TAI Diagnostics said earlier this week that it had closed a $10 million round of funding and forged a new partnership with United Therapeutics (NASDAQ: UTHR).
Wauwatosa, WI-based TAI, whose name stands for “Transplant and Immunology” and is pronounced “tie,” is seeking to commercialize a non-invasive test to monitor the health of transplant recipients.
Three-year-old TAI said it has now raised more than $21 million from investors, including an $8.3 million funding round that closed in late 2015.
United Therapeutics, based in Silver Spring, MD, provided some of the capital for TAI’s latest financing, the company said. It did not name any of the other participating funds or investors in a press release announcing the round.
TAI’s test measures levels of cell-free DNA, genetic material discharged by the patient’s new organ that can enter the bloodstream.

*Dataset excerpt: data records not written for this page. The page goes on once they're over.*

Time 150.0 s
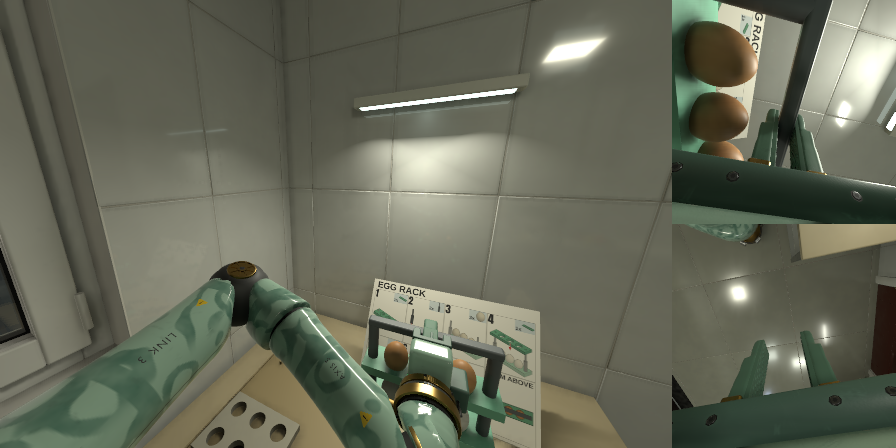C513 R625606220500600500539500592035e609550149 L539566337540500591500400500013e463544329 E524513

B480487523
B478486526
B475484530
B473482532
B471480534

These readings can help doctors and workers at transplant centers assess whether the patient is in danger of rejecting the organ.
“As we continue development toward our goal of creating an unlimited supply of transplantable organs, the importance of transplant monitoring is an area of interest, and TAI’s [cell-free DNA] technology nicely complements our efforts,” Paul Mahon, executive vice president of United Therapeutics, said in the release.
TAI’s announcement did not provide specific financial terms of its agreement with United Therapeutics.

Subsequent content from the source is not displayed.